The lighting collided into one genlock and quickly fanned out to the other darkspawn in a sparkling web, lighting up the determined faces of guards and militia alike as they charged forward, blades held high and cries of victory on their lips. Arrows and bolts rained down from the heavens and warriors fell on the darkspawn with a fury Lee had never seen before. Steel glinted and shields crashed; in their wake followed the squelching sound of bodies being torn asunder and a wretched, diseased smell.
The battle was short, brutal, and incredibly anticlimactic. Where once had stood a small handful of darkspawn now lay a steaming pile of limbs and piecemeal armor. It was horrifying and no matter how she tried the mage could simply not tear her eyes away. Body shaking she stood still and silent, face pale and gaze blank, until an arm reached out and latched onto her shoulder. Flinching she twisted round to meet the solemn stare of one of the few knights who had been in the square, brow furrowing in confusion as he jerked his head once in the direction of the lake.
Straining her eyes she looked in that direction but could not find what the man was gesturing towards. Turning back uncertainly, head cocked to the side, prepared to ask what he wanted she paused when he sighed and raised his other arm up to her nose and pointed. Going cross-eyed the mage jerked back, blinking, before following the line of his arm down and past the single extended digit. Grip still tight on her shoulder his head lowered down, close enough that she could feel his breath brushing across her ear, and whispered, “There. One of yours?”
She had no idea what the knight was talking about, nothing was there, or at least nothing that she could see. Taking a deep breath she took one step forward, closer to the chaos milling around the downed darkspawn, as she tried to catch sight of whatever or whoever it was that the knight beside her was so intent on pointing out. Her mounting frustration at her own inability was painted across her face and the raspy chuckle drifting from the man next to her wasn’t helping her mood. Was this not some serious issue that he was trying to point out to her?

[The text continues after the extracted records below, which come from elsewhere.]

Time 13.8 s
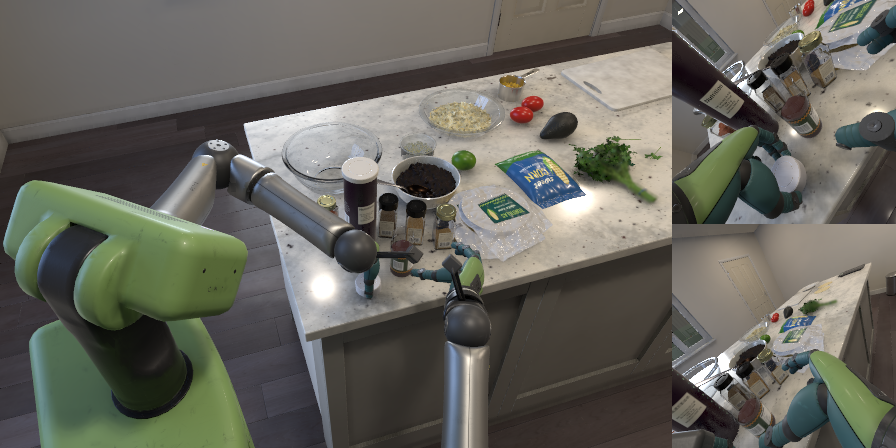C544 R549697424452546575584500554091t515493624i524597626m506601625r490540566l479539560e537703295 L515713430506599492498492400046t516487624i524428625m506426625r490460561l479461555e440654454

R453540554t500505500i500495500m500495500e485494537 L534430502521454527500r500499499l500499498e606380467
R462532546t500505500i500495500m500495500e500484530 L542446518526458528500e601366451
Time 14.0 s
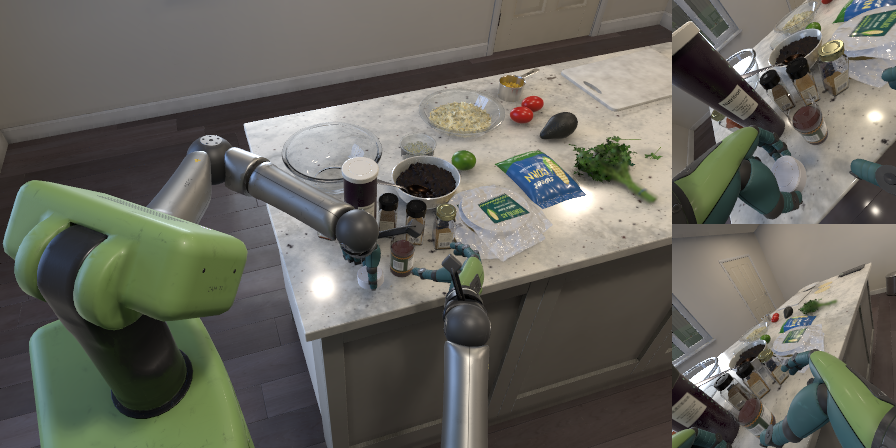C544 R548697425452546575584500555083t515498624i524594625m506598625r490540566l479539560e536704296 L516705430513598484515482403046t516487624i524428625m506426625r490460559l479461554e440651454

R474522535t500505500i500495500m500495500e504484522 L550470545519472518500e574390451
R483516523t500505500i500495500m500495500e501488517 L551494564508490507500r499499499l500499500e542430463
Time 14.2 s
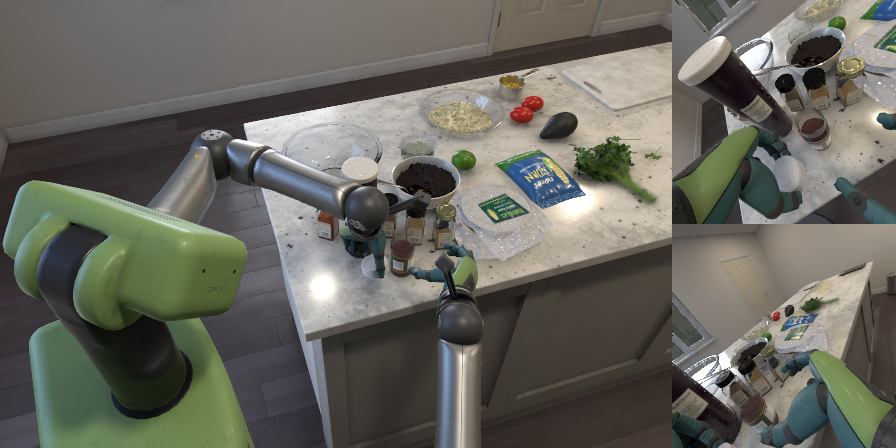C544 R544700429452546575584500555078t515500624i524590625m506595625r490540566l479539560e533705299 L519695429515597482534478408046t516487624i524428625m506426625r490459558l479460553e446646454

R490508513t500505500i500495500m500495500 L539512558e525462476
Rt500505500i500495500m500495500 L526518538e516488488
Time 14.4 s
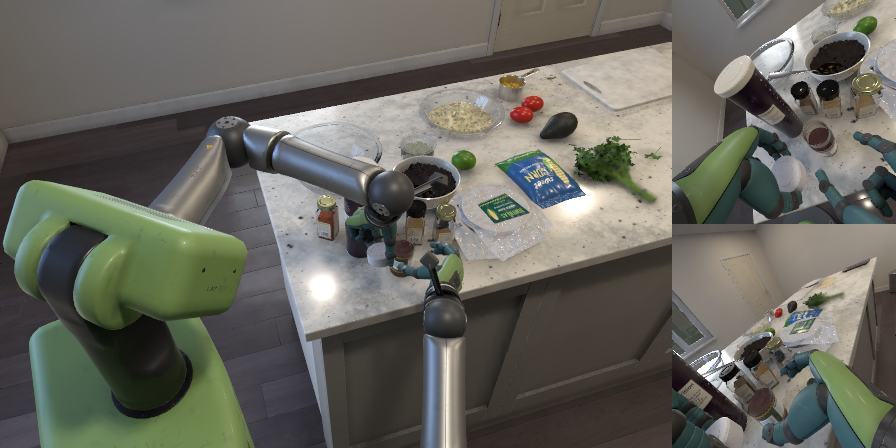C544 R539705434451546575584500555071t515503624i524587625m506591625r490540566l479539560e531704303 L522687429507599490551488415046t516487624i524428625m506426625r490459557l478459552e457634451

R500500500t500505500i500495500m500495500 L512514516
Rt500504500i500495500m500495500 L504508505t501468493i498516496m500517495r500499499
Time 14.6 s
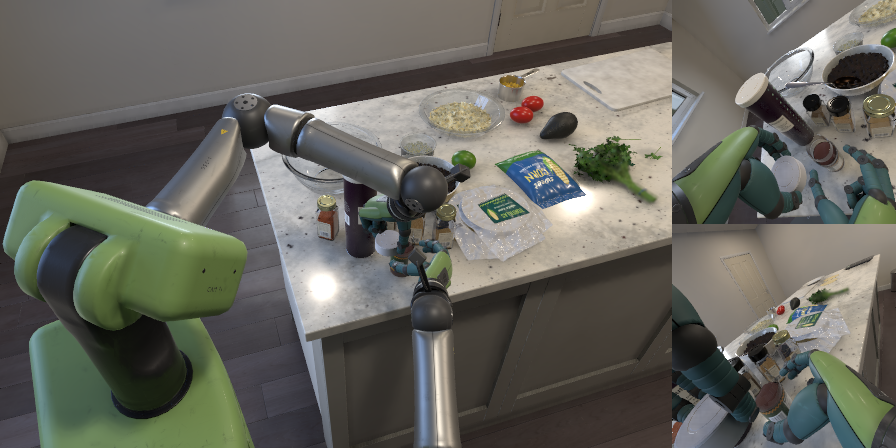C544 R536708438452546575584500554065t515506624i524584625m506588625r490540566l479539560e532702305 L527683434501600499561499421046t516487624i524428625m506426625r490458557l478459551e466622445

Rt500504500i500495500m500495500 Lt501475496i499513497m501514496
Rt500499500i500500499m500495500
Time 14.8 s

One blink later there was a mass darker than the others in the middle of the shadows that continued to grow larger by the second. Slowly the form of a helm appeared and then the shoulders under that and… the shape of the body was all wrong. Drifting forward in a daze her features melted into shock as, what had to be, Ser Talfryn approached. Nestled in his arms was a limp golden haired body. Hilda her mind cried, Hilda had fallen. The only thing keeping her in place, keeping her standing, was the hand that remained locked around her shoulder.
Throat catching on little more than air she staggered forward when the form lurking behind Ser Talfryn came into view. Standing as tall and proud as Lee had ever seen her, with hair that somehow still managed to gleam like sunlight in the shadows, was Hilda. Walking. Alive. Well. The question then was whose body was clutched so securely to Ser Talfryn’s breast? It was answered shortly as the crowd parted, painfully silent with every eye downturned in respect, and gave way to the knight and the awful load he carried. A face that Lee had seen rich with life and vigor only moments earlier before the battle now lay slack in death.